玉子は貴重な蛋白源

 封切りを心待ちにしていた山田洋次監督の新作、映画「母べい」を先日見た。「こんな映画を俺はつくりたっかったんだ」という監督の意気込みがつたわる映画だった。わたしは、これまでの山田組作品の中で、ベストスリーの上位にあげたいと密かに思っている。

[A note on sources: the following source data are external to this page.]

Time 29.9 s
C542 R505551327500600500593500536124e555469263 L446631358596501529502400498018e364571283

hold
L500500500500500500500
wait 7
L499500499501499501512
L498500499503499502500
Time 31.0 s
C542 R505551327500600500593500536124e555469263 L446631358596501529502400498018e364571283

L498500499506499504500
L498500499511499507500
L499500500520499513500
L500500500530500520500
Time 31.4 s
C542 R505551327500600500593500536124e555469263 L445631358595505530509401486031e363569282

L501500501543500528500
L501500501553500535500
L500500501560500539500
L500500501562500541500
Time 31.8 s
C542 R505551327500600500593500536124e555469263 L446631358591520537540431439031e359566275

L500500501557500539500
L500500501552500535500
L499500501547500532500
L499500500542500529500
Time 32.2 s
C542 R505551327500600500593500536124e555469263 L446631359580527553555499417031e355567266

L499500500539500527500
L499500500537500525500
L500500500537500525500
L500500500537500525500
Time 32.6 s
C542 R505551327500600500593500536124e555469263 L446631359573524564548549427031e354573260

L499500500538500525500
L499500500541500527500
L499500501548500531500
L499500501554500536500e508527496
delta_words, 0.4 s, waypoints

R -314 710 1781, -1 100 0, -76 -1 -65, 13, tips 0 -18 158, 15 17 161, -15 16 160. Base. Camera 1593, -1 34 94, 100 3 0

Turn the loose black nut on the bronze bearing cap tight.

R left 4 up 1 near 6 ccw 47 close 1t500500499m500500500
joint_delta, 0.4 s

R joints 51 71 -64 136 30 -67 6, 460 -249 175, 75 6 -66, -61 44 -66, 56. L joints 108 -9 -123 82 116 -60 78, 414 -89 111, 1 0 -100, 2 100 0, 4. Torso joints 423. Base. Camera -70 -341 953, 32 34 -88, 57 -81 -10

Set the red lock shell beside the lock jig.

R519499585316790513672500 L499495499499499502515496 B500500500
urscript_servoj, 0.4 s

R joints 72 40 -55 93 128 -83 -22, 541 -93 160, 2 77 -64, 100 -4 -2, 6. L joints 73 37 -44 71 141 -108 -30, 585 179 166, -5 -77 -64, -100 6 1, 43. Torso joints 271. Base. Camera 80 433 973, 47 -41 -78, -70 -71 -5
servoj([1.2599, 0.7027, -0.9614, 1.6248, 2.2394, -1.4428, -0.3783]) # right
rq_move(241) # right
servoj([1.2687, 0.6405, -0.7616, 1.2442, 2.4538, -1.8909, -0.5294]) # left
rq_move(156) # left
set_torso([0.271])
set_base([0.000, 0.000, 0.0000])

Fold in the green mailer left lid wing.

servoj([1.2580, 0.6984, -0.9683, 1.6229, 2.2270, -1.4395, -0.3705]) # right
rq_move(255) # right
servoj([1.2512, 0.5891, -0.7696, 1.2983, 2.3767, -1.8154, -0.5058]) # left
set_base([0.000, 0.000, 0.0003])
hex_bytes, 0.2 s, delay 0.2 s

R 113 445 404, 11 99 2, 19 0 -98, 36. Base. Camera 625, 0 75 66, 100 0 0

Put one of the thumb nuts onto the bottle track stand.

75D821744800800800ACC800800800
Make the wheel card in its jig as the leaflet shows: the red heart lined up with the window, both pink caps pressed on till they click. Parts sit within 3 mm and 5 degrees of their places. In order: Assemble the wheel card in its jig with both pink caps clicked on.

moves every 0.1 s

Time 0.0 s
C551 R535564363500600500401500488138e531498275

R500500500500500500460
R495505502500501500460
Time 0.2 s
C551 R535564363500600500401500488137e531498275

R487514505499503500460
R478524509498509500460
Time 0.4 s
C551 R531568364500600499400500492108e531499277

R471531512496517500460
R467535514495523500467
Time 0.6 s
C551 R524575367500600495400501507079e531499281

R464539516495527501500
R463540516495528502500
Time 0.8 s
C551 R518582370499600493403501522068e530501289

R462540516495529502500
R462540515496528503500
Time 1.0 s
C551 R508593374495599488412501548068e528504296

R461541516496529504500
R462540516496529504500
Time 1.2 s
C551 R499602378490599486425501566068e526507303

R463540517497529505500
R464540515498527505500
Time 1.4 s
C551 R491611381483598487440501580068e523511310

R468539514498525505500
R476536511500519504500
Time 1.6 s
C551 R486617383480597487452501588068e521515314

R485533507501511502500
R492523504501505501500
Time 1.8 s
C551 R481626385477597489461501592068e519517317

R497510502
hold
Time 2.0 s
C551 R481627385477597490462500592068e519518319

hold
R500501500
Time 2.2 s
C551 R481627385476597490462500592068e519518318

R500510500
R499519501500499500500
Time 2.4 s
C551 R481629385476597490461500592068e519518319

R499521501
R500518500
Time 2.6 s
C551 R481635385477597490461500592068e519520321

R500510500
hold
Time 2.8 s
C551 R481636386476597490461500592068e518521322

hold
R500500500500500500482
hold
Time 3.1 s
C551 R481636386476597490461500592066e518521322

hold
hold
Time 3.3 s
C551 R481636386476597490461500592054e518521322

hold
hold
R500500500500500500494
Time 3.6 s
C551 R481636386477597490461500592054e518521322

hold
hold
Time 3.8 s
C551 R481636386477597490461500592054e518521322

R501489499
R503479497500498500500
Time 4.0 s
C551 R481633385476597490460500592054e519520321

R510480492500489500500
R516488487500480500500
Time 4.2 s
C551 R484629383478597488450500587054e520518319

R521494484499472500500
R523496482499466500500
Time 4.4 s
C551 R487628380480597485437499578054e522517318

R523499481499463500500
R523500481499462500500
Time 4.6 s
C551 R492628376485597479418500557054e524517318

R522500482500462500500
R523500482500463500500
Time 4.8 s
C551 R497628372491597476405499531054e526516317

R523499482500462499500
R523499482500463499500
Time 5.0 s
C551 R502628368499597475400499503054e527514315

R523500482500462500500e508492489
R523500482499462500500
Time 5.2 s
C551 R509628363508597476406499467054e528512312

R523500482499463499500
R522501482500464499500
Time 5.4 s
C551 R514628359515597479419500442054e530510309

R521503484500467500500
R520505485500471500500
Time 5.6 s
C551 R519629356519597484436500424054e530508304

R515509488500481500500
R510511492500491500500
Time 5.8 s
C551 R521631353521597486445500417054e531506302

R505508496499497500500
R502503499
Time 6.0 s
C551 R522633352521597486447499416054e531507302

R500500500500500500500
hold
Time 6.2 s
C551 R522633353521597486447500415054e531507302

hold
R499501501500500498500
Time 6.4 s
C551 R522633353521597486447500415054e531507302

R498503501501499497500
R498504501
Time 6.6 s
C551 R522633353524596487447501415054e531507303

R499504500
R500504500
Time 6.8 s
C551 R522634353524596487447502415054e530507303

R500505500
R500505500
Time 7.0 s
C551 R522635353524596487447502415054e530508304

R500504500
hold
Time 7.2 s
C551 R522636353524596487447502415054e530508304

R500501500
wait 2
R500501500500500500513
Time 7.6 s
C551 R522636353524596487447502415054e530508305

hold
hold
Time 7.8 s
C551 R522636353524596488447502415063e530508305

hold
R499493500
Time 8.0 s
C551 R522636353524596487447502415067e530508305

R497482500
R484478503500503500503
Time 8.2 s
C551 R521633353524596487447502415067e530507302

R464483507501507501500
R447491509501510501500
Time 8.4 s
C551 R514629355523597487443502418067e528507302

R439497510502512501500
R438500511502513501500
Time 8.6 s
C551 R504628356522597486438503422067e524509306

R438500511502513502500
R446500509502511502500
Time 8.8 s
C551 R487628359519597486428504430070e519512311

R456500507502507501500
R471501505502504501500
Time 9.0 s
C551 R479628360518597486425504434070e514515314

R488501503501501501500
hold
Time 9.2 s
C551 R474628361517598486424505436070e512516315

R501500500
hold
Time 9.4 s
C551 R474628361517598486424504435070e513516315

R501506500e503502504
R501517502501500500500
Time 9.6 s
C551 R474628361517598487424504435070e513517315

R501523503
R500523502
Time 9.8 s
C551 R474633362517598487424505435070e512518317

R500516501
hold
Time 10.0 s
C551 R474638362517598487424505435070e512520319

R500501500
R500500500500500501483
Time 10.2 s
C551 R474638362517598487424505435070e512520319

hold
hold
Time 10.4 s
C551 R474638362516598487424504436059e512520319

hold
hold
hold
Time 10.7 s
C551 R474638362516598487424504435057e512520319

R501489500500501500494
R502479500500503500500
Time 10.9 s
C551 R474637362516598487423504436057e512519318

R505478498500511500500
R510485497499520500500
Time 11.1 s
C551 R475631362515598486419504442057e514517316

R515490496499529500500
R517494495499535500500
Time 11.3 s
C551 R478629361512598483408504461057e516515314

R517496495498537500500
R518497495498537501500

映画のドラマ展開に関係ないが、母べい(吉永小百合)の家の庭先で鶏を2羽飼っていた。ちゃぶ台を囲みながらの食事場面に玉子かけご飯がよく登場したり、父べいのいなくなった家族になにかと力になってやる山ちゃんへいつも腹を空かしている照べいが産みたての玉子を1個お礼に差しあげる。また、戦争が拡大することにより治安維持法が制定され、それを取締る特攻警察は,銃後を守る庶民の食事とはだいぶかけ離れていた。彼等は、毎夜酒宴を開き、牛肉のすき焼き、刺身を口にし玉子が食台におかれ美食を楽しむ。毎日の食糧に事欠き清貧の母べい家にとって鶏は、夏の暑さにも、冬の寒さにも、粗食にさえ耐えながら玉子を産んでくれる。母べいたちが前向きに生きたその背景には、庶民にエネルギーを供給し続けてきた優秀な玉子有り!?